Ren et al. examine the structure of maize pollen actin.
Plant Cell https://doi.org/10.1105/tpc.18.00973
Zhanhong Ren (Ph.D. candidate), Key Laboratory of Cell Proliferation and Regulation Biology of Ministry of Education, Center for Biological Science and Technology, College of Life Sciences, Beijing Normal University, Zhuhai 519087, China
Haiyun Ren (professor), Key Laboratory of Cell Proliferation and Regulation Biology of Ministry of Education, Center for Biological Science and Technology, College of Life Sciences, Beijing Normal University, Zhuhai 519087, China
Background: The actin cytoskeleton in cells is like the steel reinforced concrete in a building. It plays vital roles in many fundamental processes including vesicle and organelle transportation, endo- and exocytosis, and cell division and growth. Actin exists as two states in vivo: globular actin (G-actin) and filamentous actin (F-actin), which are subject to a dynamic equilibrium of polymerization and depolymerization. In most instances, F-actin is the functional form of actin proteins. Thus, studying the structure of F-actin is of particular importance for understanding its functional mechanism. The biochemical activities and cellular functions are different between plant and animal actins. However, the structural basis accounting for these differences remains poorly understood, largely because none of the plant F-actin structures have been resolved.

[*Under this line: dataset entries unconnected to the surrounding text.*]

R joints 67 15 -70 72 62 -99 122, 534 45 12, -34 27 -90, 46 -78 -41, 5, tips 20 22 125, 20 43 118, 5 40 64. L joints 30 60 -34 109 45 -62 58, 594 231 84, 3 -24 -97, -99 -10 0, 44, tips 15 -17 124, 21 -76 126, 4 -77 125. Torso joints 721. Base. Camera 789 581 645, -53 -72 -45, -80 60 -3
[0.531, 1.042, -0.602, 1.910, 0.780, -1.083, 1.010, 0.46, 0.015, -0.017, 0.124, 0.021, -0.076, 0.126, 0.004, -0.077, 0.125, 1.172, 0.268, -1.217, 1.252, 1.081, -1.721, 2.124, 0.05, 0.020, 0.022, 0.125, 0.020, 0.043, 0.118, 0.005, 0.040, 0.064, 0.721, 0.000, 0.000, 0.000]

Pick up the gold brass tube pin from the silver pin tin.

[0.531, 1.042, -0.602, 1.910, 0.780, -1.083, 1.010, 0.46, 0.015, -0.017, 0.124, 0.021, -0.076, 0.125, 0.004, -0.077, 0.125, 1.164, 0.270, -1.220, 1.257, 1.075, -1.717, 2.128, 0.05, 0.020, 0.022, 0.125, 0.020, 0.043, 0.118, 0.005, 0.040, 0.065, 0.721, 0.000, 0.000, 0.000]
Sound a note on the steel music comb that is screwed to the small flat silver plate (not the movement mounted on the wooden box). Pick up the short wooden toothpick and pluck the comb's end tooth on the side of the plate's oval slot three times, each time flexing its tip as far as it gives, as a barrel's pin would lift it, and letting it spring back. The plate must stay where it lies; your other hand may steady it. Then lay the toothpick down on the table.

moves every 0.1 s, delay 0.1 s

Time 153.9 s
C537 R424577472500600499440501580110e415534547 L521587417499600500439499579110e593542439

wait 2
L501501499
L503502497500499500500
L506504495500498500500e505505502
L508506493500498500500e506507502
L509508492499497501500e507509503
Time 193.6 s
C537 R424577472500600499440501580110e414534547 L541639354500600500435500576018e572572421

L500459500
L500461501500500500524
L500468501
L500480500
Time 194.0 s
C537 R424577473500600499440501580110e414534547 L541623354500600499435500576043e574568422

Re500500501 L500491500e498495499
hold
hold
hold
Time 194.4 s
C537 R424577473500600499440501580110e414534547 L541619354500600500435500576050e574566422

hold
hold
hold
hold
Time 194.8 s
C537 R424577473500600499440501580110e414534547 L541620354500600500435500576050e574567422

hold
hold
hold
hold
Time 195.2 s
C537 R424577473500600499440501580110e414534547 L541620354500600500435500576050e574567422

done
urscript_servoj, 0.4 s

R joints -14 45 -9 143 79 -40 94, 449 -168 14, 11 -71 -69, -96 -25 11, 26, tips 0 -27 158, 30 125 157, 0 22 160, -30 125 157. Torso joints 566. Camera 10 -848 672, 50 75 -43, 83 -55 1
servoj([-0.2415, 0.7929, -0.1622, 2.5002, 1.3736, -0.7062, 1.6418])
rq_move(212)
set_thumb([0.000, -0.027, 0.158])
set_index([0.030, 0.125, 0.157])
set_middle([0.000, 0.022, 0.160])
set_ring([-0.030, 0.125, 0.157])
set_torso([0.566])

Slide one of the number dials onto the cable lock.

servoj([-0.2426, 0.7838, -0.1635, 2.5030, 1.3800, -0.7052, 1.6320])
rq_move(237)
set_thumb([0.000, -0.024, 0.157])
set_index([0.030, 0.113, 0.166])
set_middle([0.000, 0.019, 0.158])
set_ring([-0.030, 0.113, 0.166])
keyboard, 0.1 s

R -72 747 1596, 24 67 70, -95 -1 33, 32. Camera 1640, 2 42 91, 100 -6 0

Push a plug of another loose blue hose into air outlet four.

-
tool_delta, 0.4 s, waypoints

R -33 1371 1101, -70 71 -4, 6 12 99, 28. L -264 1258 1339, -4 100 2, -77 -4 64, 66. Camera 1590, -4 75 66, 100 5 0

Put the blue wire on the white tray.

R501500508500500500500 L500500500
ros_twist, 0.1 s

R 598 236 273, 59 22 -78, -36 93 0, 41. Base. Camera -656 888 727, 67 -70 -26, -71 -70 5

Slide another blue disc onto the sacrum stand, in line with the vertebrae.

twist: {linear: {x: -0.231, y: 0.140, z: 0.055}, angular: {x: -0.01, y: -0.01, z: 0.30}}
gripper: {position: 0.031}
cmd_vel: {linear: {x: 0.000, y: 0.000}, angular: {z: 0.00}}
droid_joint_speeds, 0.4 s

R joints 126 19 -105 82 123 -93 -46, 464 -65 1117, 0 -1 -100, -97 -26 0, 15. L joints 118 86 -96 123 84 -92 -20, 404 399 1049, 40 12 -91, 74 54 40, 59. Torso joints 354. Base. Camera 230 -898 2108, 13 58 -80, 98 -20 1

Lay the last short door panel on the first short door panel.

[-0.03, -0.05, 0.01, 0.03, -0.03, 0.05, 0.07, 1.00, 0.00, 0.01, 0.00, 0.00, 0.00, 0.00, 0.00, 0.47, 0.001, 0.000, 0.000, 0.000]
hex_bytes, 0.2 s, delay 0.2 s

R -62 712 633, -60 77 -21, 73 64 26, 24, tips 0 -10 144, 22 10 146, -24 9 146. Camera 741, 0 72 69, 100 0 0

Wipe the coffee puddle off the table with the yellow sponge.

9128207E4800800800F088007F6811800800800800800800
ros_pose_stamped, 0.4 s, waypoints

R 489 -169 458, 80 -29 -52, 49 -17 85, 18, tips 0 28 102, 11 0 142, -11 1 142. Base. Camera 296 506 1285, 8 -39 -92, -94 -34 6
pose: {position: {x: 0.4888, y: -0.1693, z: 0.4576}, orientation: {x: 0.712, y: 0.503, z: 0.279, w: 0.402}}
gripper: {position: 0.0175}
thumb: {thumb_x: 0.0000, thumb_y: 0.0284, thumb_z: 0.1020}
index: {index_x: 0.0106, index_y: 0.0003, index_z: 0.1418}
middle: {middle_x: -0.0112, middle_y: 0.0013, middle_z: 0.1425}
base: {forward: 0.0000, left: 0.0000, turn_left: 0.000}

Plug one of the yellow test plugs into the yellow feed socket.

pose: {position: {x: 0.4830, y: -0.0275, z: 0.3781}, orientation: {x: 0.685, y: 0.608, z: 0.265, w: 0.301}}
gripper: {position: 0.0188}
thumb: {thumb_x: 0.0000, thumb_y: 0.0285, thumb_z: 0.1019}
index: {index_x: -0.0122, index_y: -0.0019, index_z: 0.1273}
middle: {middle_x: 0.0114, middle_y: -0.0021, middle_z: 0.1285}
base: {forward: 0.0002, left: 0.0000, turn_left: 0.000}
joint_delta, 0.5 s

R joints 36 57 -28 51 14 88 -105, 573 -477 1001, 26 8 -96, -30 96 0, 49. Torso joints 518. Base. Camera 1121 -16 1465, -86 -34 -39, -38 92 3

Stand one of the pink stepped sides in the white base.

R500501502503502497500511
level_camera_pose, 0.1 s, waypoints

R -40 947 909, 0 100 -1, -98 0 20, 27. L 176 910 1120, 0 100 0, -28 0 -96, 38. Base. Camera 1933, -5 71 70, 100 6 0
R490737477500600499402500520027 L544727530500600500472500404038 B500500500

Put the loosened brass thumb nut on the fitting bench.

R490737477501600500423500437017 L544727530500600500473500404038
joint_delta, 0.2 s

Question: We wanted to determine the first structure of plant F-actin and discover its structural characteristics. Besides, we would like to measure the rupture forces of actin filaments.
Findings: We report a 3.9 Å resolution structure of Zea mays (maize) pollen actin (ZMPA) filaments determined by cryo-electron microscopy and rupture forces of actin filaments measured by single-molecule magnetic tweezers. The structure shows a right-handed, double-stranded (two strands running parallel to each other) and staggered architecture. The DNase I-binding loop (D-loop) of the ZMPA filament structure bends further outward compared to that of the rabbit skeletal muscle actin (RSMA), adopting an open conformation similar to that of the jasplakinolide- or Beryllium fluoride (BeFx)-stabilized RSMA filament. Thus, plant actin filaments may be more stable than animal actin filaments. Single-molecule magnetic tweezers analysis revealed that the averaged rupture force of a single ZMPA filament is 37.8 pN (pico-Newton), which is 11.3 pN greater than that of a single RSMA filament. Our data provide evidence that plant actin filaments have a greater stability than animal actin filaments.
Next steps: Further work is needed to discover the direct connection between the structural characteristics of the plant actin cytoskeleton and physiological phenomena of plant cells, especially actins’ roles as tracks for long-distance vesicle and organelle transportation.
Zhanhong Ren, Yan Zhang, Yi Zhang, Yunqiu He, Pingzhou Du, Zhanxin Wang, Fei Sun, and Haiyun Ren. (2019). Cryo-EM Structure of Actin Filaments from Zea mays Pollen. Plant Cell; DOI: https://doi.org/10.1105/tpc.18.00973
Key words: Cryo-electron microscopy; D-loop conformation; F-actin stability; Single-molecule magnetic tweezers; Structure of plant actin filaments.